Les frais bancaires appliqués aux successions, souvent surnommés « taxe sur la mort », sont depuis longtemps une source de désagrément pour les familles endeuillées. Ces frais, liés essentiellement à la clôture des comptes d’un défunt, vont bientôt être révisés en France. À partir du jeudi 13 novembre 2025, une nouvelle réglementation sera mise en place permettant de plafonner ces frais à 850 euros et d’en supprimer certains cas, apportant ainsi un soulagement bienvenu pour les héritiers, rapporte RMC.
De quoi il s’agit et comment ça varie
Jusqu’à présent, chaque banque fixait librement ses frais liés à la succession, ce qui faisait varier considérablement le montant payé par les héritiers. Ces frais couvrent un ensemble de démarches comme l’établissement de l’inventaire des fonds du défunt, les échanges avec le notaire et le transfert des fonds aux héritiers. Par exemple, pour une succession d’un montant de 20 000 euros, les frais pouvaient osciller entre 80 et 527,50 euros.
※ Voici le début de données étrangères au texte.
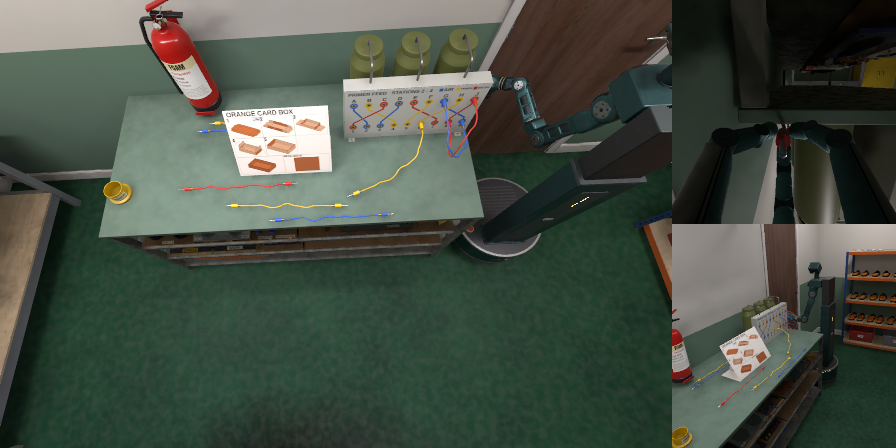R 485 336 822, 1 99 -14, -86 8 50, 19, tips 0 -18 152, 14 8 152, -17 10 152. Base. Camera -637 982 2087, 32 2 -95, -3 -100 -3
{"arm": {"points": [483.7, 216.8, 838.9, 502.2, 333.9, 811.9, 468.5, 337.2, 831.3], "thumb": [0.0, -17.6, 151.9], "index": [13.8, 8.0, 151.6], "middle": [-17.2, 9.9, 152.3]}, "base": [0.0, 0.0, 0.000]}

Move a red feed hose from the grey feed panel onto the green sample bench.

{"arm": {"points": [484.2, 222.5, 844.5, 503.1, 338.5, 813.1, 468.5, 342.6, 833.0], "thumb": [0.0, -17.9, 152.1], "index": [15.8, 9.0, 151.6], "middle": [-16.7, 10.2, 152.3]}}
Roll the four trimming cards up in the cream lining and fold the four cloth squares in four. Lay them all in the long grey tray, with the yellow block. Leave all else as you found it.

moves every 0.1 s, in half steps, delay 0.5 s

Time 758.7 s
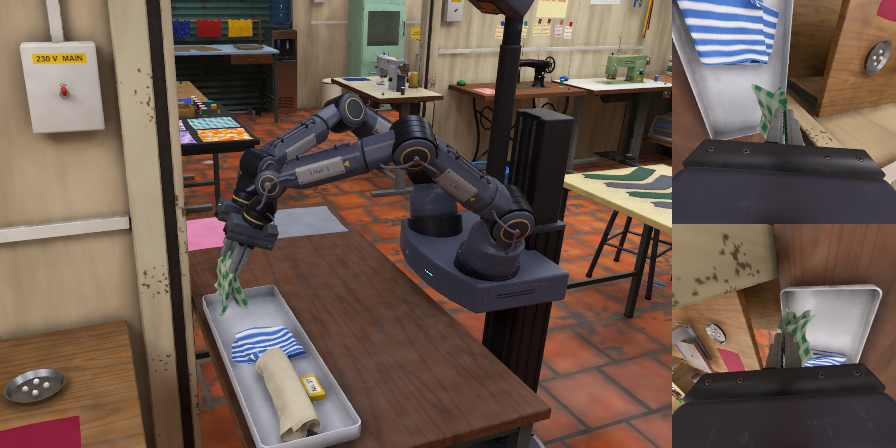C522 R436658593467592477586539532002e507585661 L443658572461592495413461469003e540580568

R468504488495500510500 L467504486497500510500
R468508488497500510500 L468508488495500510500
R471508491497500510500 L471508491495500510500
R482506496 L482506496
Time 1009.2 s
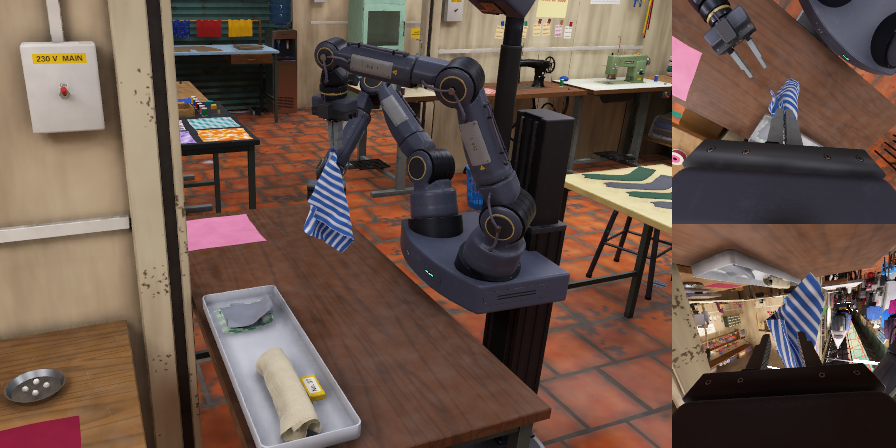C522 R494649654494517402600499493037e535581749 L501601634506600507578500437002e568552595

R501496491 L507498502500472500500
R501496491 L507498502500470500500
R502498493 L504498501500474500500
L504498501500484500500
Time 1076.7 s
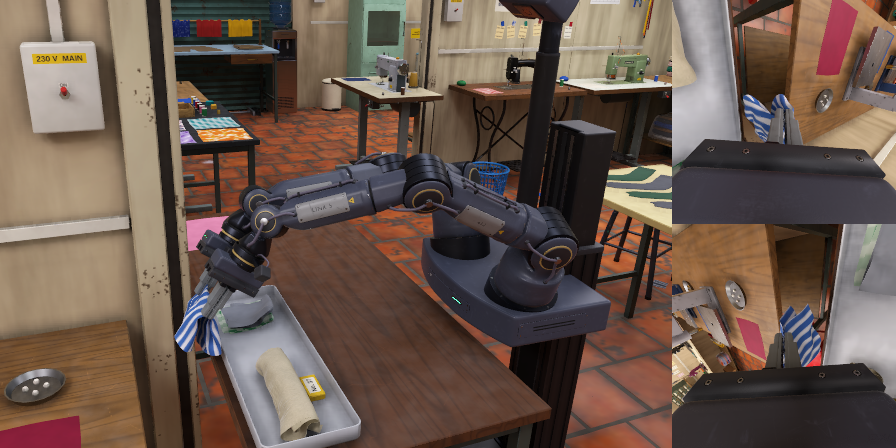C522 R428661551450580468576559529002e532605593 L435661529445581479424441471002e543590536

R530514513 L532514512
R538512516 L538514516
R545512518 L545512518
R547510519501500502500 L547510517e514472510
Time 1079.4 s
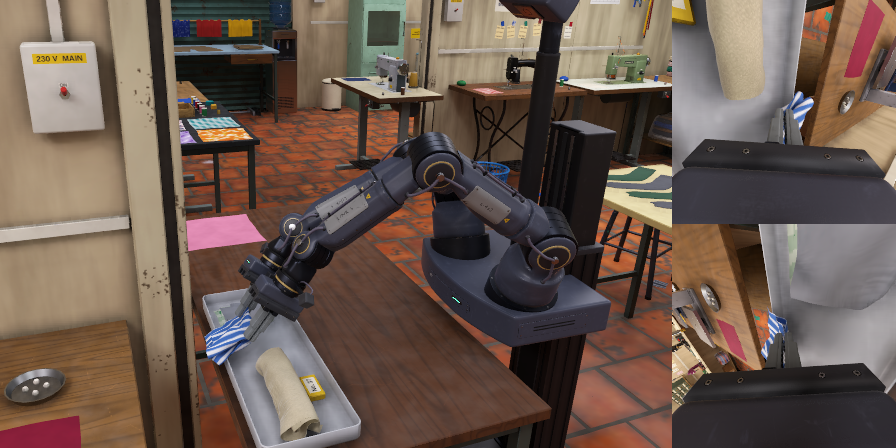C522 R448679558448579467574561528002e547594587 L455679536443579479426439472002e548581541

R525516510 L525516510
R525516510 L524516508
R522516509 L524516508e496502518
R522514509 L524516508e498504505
Pour des successions plus importantes, ces frais pouvaient atteindre jusqu’à 25 000 euros.
La facture est d’autant plus mal perçue lorsque le défunt est un enfant. En 2022, une mère s’est retrouvée à payer 138 euros pour clôturer le compte bancaire de son enfant de huit ans, illustrant bien la dimension financière et émotionnelle de ces frais.
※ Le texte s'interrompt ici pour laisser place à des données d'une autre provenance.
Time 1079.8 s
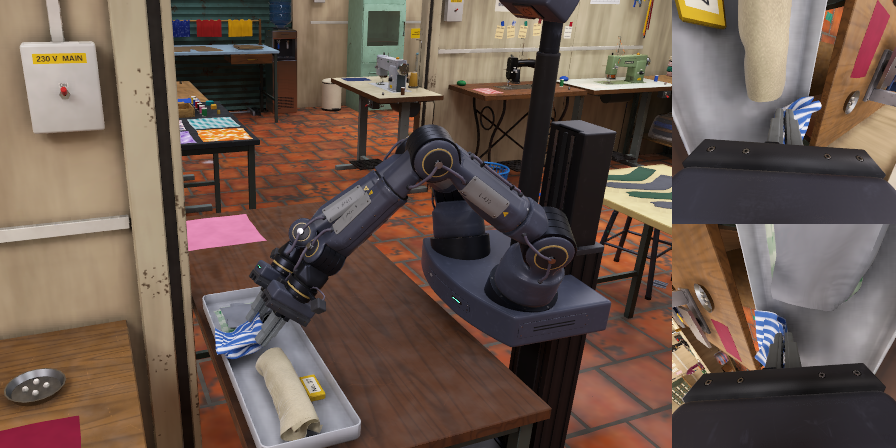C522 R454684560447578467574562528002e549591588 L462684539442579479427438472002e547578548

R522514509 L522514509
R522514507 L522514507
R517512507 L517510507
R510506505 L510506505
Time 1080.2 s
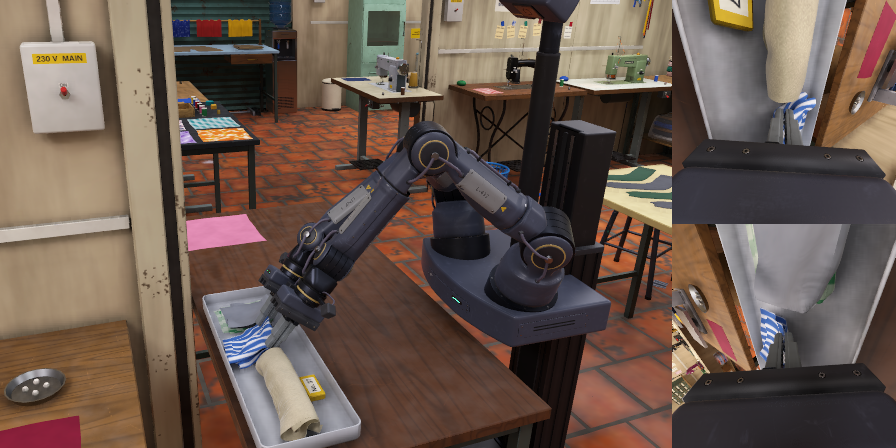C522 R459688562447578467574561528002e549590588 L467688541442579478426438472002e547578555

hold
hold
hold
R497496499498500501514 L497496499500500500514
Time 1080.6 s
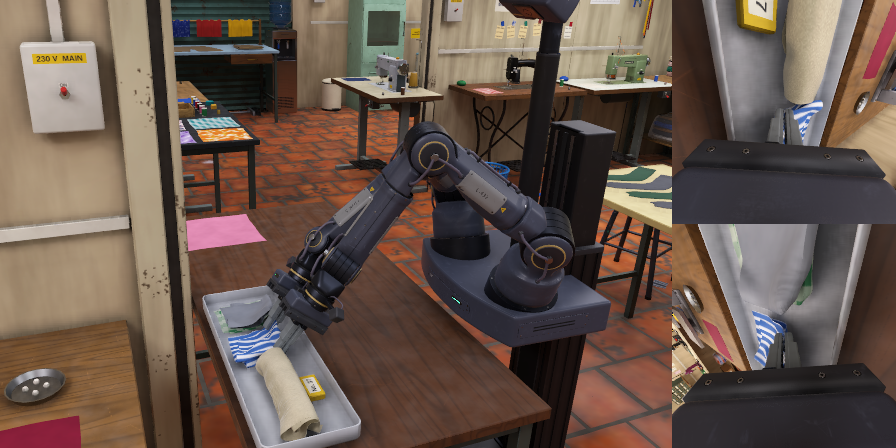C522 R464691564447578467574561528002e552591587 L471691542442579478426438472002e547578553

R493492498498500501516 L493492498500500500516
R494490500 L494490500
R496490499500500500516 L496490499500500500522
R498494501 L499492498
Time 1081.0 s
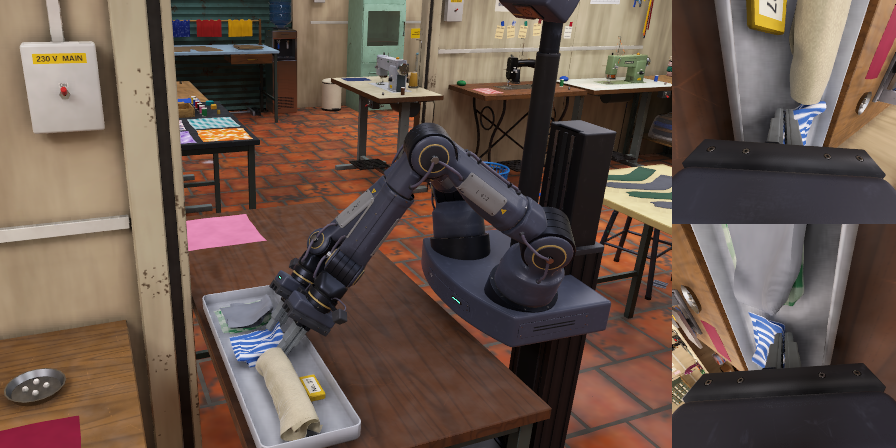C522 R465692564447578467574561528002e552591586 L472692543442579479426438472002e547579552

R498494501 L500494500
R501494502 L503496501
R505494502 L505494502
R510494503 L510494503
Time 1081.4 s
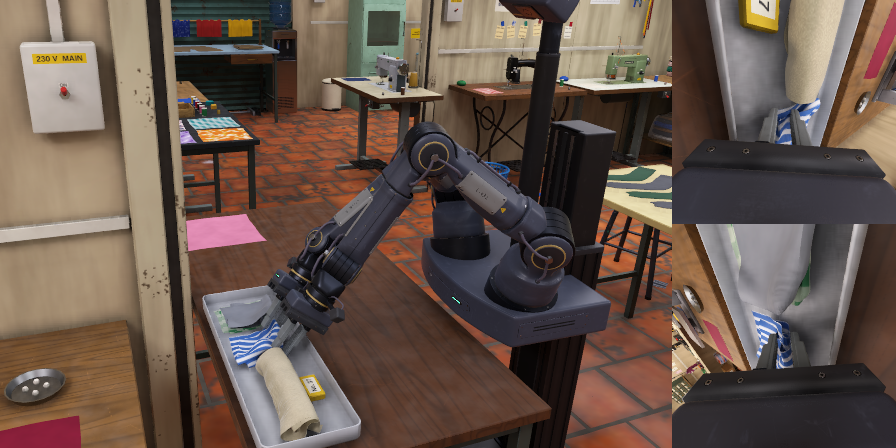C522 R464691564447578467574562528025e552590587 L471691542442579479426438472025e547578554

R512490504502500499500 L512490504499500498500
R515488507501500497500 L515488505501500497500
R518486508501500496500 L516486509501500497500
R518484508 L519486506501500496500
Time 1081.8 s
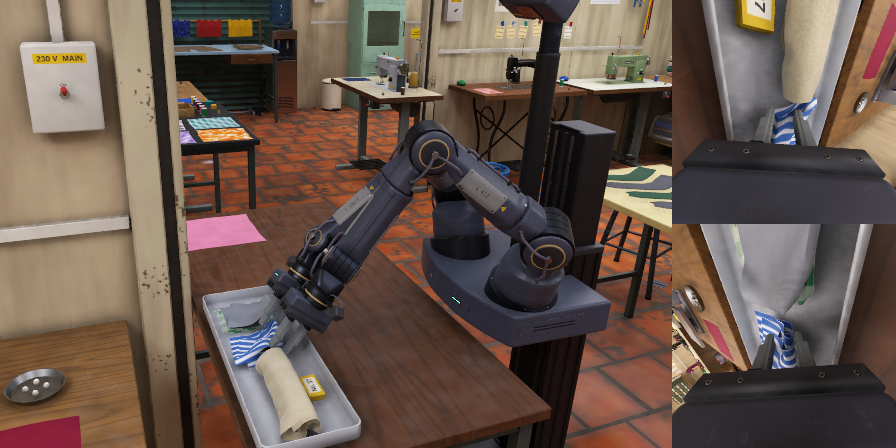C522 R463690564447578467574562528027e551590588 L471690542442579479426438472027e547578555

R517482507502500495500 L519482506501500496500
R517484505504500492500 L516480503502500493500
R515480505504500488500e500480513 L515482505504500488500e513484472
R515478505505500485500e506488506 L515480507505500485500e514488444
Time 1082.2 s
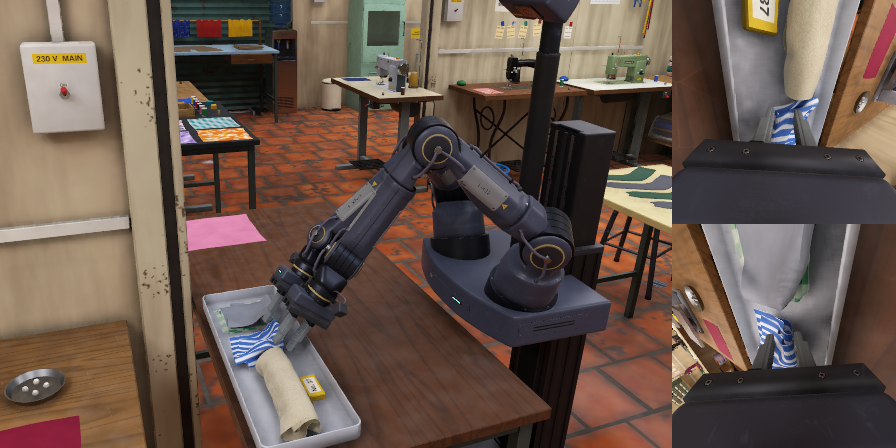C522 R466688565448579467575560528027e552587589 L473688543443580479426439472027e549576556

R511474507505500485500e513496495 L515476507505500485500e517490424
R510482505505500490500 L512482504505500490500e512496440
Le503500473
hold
Ce que prévoit le nouveau décret
Un décret paru au Journal officiel le 14 août 2025 fixe désormais un plafond pour ces frais et prévoit leur suppression dans certains cas. Ainsi, les comptes détenus par des mineurs ne feront plus l’objet de ces frais. Autrement dit, si le solde total des comptes est inférieur à 5 910 euros, ou si les héritiers présentent un acte de notoriété ou une attestation signée par tous, aucun frais ne sera facturé.
La nouvelle règle fixe ces frais à 1 % du montant total des soldes et des produits d’épargne, soulignant l’importance d’une planification successorale efficace. Pour une succession de 20 000 euros, cela signifie que les frais ne dépasseront pas 200 euros, avec un maximum de 850 euros même dans le cas de successions atteignant 100 000 euros. Ce plafond sera ajusté chaque année en fonction de l’inflation.
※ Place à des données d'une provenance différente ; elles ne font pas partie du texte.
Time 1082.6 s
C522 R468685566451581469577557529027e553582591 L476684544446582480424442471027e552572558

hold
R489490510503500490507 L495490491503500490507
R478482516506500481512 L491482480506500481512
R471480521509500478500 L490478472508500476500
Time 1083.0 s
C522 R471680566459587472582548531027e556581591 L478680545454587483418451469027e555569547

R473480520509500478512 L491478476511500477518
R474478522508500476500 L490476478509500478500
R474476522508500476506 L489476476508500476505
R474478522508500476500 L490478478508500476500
Ce que cela change économiquement et à l’étranger
Pour les banques françaises, ces frais représentent environ 150 millions d’euros par an. Toutefois, l’association UFC-Que Choisir dénonce ces montants en les jugeant largement supérieurs aux frais réellement engagés par les établissements bancaires, soulignant les enjeux de la fiscalité des successions. Pour comparer, en Allemagne, ces frais sont carrément interdits.
Du côté des consommateurs, cette réforme est vue comme une belle avancée. L’UFC-Que Choisir explique que « les héritiers pourront enfin gérer ces démarches sans craindre des facturations abusives ». La loi du 13 mai 2025, qui vise à limiter et encadrer les frais bancaires liés aux successions, marque ainsi un tournant dans la protection des droits des consommateurs face à des pratiques jugées opaques et inéquitables.